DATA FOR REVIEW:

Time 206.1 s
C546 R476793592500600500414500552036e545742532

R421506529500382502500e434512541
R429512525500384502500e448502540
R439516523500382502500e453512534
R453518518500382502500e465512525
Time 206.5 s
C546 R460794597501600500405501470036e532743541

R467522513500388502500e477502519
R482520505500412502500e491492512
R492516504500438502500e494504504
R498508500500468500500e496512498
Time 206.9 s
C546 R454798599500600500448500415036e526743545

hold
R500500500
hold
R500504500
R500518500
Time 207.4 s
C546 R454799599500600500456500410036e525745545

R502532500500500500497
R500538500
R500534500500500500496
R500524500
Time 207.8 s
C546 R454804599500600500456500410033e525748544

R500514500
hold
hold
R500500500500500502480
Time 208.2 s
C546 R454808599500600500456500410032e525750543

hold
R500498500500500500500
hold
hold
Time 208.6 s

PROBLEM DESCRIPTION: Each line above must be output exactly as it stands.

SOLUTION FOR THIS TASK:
Time 206.1 s
C546 R476793592500600500414500552036e545742532

R421506529500382502500e434512541
R429512525500384502500e448502540
R439516523500382502500e453512534
R453518518500382502500e465512525
Time 206.5 s
C546 R460794597501600500405501470036e532743541

R467522513500388502500e477502519
R482520505500412502500e491492512
R492516504500438502500e494504504
R498508500500468500500e496512498
Time 206.9 s
C546 R454798599500600500448500415036e526743545

hold
R500500500
hold
R500504500
R500518500
Time 207.4 s
C546 R454799599500600500456500410036e525745545

R502532500500500500497
R500538500
R500534500500500500496
R500524500
Time 207.8 s
C546 R454804599500600500456500410033e525748544

R500514500
hold
hold
R500500500500500502480
Time 208.2 s
C546 R454808599500600500456500410032e525750543

hold
R500498500500500500500
hold
hold
Time 208.6 s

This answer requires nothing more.